Perpindahan ke kawasan Prambanan menjadi usaha memberi ruang yang lebih lapang bagi pengalaman tersebut. Orang boleh datang untuk band kesukaannya, lalu tersesat menuju pertunjukan yang tak dikenalnya dan pulang membawa kesukaan baru.
Peristiwa, sebab Cherrypop selalu menghendaki dirinya sebagai titik temu. Di sana, subkultur, komunitas, musisi, perupa, sineas, pedagang rilisan, pembuat kaus, penulis, pengarsip, keluarga, dan masyarakat umum saling berpapasan. Musik hanyalah alasan pertama untuk datang.
Setelah itu, segala kemungkinan dapat terjadi: kawan lama ditemukan, kerja sama dimulai, pertengkaran diselesaikan, band dibentuk, gagasan dicatat di belakang tiket, atau cinta tumbuh di dekat penjual makanan dan minuman.
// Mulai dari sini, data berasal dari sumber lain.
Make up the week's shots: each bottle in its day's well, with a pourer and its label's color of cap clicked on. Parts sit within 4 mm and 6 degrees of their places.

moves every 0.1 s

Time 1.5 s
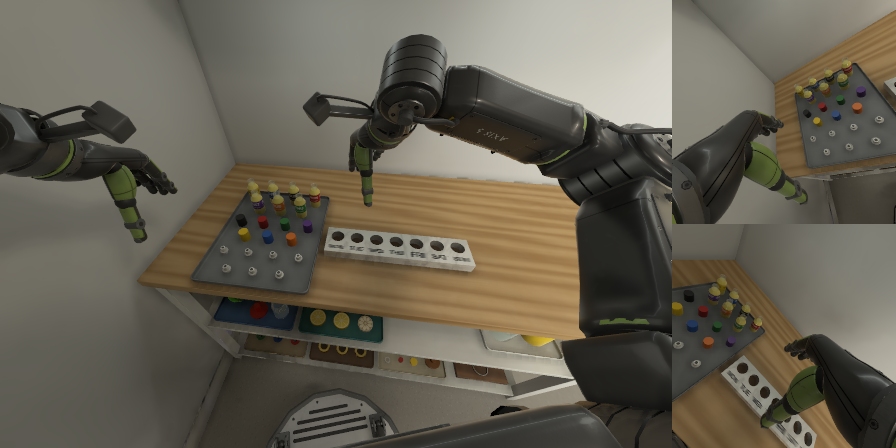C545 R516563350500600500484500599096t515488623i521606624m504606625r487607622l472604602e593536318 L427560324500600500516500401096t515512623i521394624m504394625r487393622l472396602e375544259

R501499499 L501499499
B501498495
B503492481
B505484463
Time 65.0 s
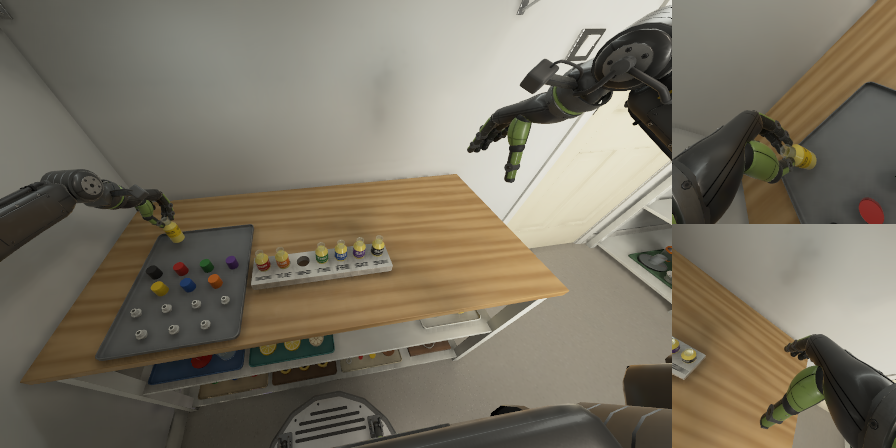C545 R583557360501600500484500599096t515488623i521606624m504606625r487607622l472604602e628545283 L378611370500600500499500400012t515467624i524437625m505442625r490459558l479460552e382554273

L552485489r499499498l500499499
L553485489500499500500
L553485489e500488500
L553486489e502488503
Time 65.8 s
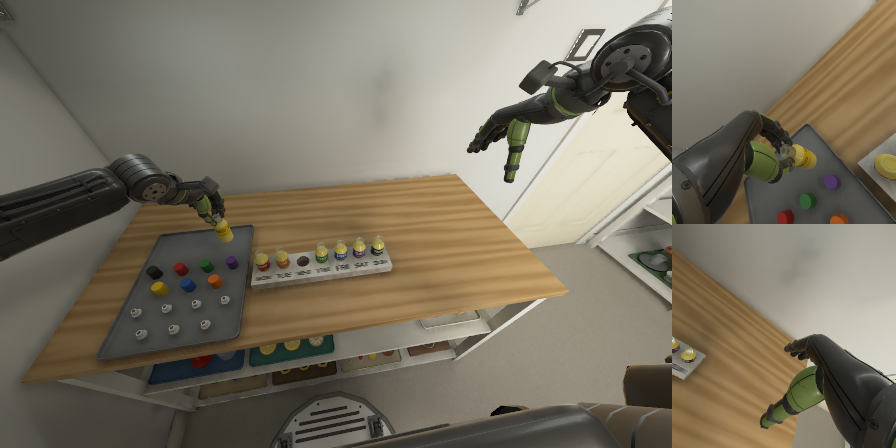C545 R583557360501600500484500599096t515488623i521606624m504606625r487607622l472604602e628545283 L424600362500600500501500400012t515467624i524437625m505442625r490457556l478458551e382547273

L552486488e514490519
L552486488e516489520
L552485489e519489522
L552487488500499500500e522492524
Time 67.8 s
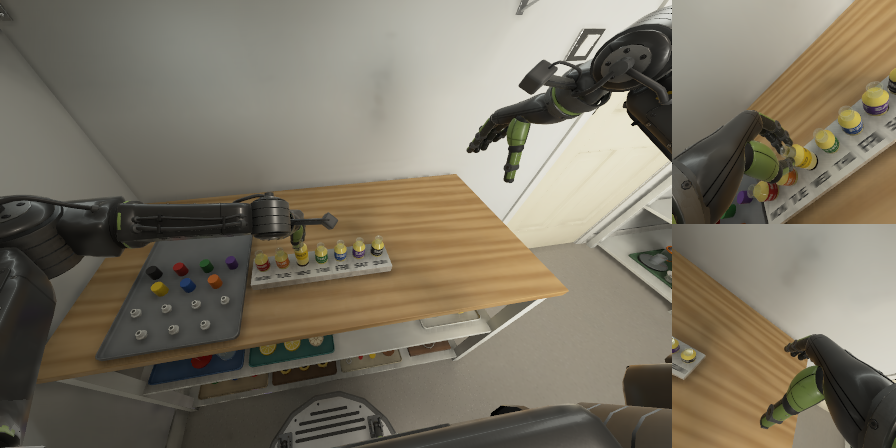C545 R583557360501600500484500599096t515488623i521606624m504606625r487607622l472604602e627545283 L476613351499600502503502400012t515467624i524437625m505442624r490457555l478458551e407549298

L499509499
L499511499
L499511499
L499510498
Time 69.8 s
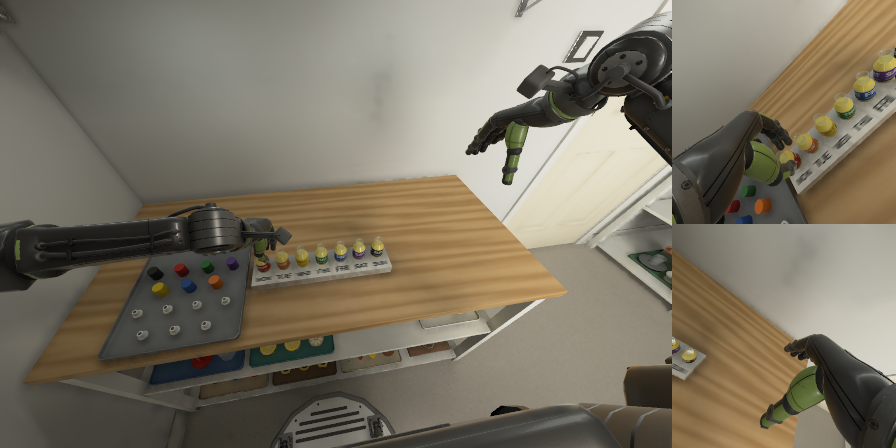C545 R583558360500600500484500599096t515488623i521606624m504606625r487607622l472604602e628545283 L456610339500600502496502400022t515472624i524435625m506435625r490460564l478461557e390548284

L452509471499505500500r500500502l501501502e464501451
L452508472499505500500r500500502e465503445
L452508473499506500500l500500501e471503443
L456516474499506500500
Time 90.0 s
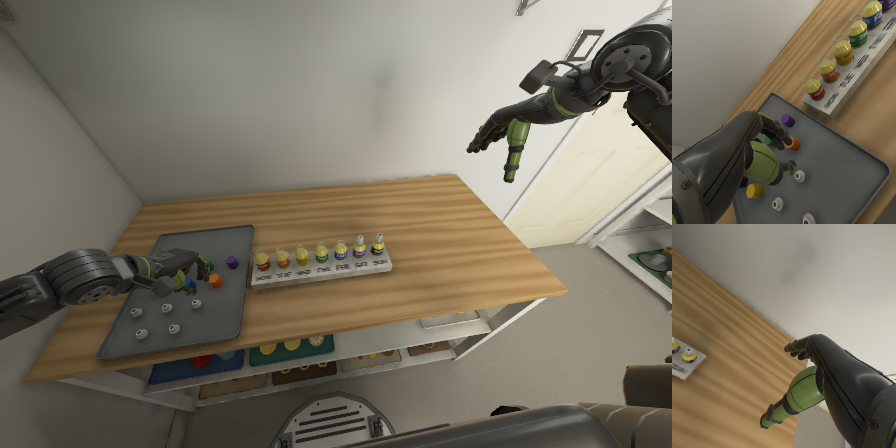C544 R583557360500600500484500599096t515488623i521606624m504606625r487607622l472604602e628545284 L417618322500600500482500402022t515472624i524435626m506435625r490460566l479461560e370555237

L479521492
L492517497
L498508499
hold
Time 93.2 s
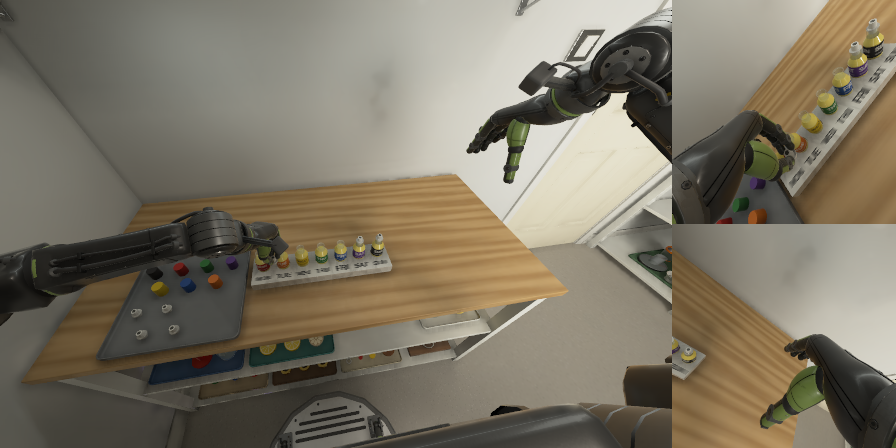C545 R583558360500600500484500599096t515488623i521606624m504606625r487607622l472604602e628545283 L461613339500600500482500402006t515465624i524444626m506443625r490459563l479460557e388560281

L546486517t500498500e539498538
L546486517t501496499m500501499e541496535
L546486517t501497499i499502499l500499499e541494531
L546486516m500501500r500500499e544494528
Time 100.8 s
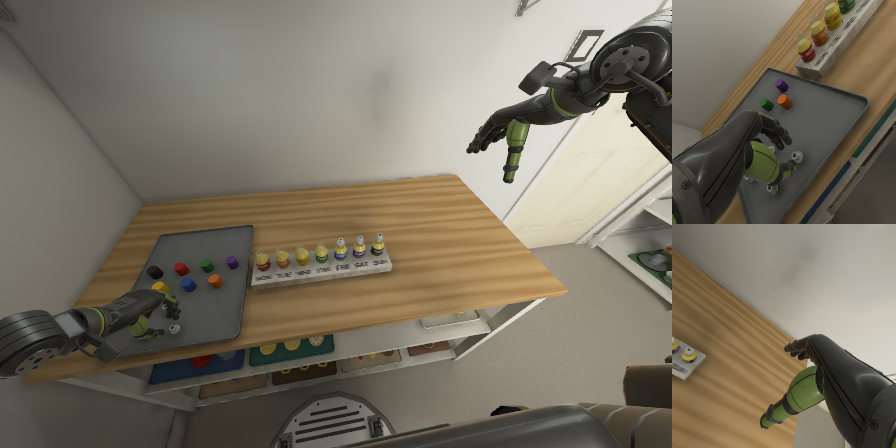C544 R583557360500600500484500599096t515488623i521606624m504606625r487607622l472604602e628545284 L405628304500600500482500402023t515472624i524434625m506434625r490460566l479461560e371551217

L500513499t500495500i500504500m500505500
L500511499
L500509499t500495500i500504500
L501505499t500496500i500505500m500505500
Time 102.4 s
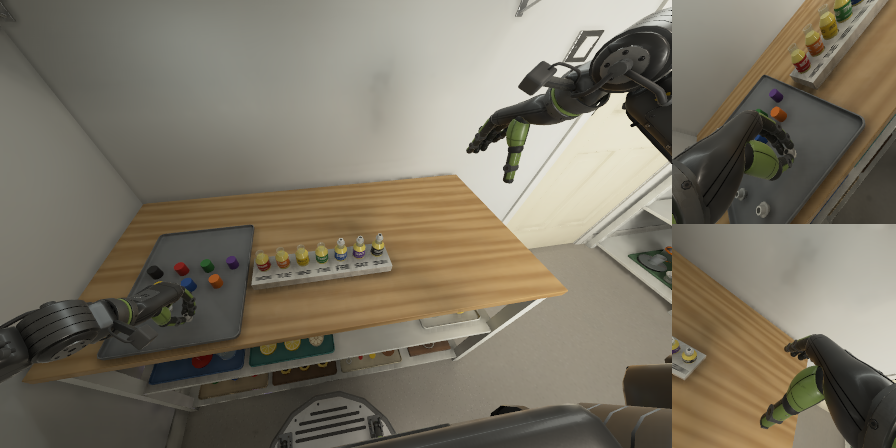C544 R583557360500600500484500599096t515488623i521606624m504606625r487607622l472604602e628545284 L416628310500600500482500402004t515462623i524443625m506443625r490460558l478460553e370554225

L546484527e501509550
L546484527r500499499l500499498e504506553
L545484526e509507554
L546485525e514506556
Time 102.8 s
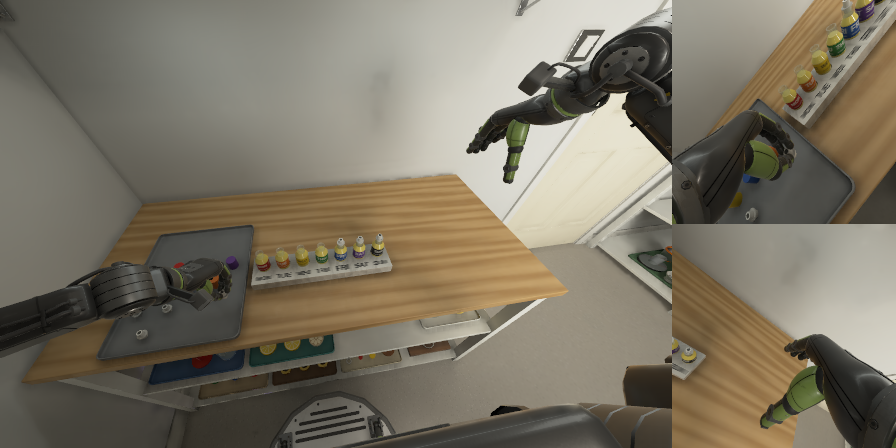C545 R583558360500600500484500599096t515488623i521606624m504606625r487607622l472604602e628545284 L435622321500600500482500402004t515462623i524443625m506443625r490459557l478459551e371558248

Lima Tahun, sebab usia itu cukup panjang untuk menoleh tanpa kehilangan keberanian berjalan. Ada jejak yang ditinggalkan, kekeliruan yang perlu diakui, pelajaran yang dipungut, serta wajah-wajah yang pernah hadir dan tak lagi ditemukan. Perayaan ini mengingat lima tahun pertama sekaligus membayangkan lima tahun berikutnya.
Seniman kontemporer Andry “Boy” Kurniawan dipercaya mengerjakan wajah visual Repelita Musik. Karya-karyanya dihuni figur berkepala bundar, tubuh kenyal, warna menyala, serta dunia ganjil yang mempertemukan humor, kegelisahan, dan fantasi. Bahasa visual itu sejalan dengan Cherrypop yang gemar mengolah persoalan serius menjadi perayaan pop yang riuh dan mudah didekati.
Press Conference Narasumber Cherrypop 2026 (Sumber: Dok. Moks)Di atas panggung, salah satu peristiwa penting akan hadir melalui Objek Vital Nasional (OVN), proyek perdana yang mempertemukan FSTVLST dan Jenny. Dua riwayat musik dilebur dalam satu tubuh pertunjukan, ditemani puluhan penampil dari berbagai kota, generasi, dan aliran selama dua hari perayaan.
Pada hari pertama, Sabtu, 22 Agustus 2026, FSTVLST akan membawakan set khusus “Paradoks Diametral”, disusul Stars and Rabbit, Majelis Lidah Berduri, NDX AKA, Aftershine, Senyawa, Juicy Luicy, MALIQ & D’Essentials, Never Mind “The” (Kick Jeblogs Skit), ALI, Lipstik Lipsing, Idgitaf, Biru Baru, TheMilo, dan Murphy Radio.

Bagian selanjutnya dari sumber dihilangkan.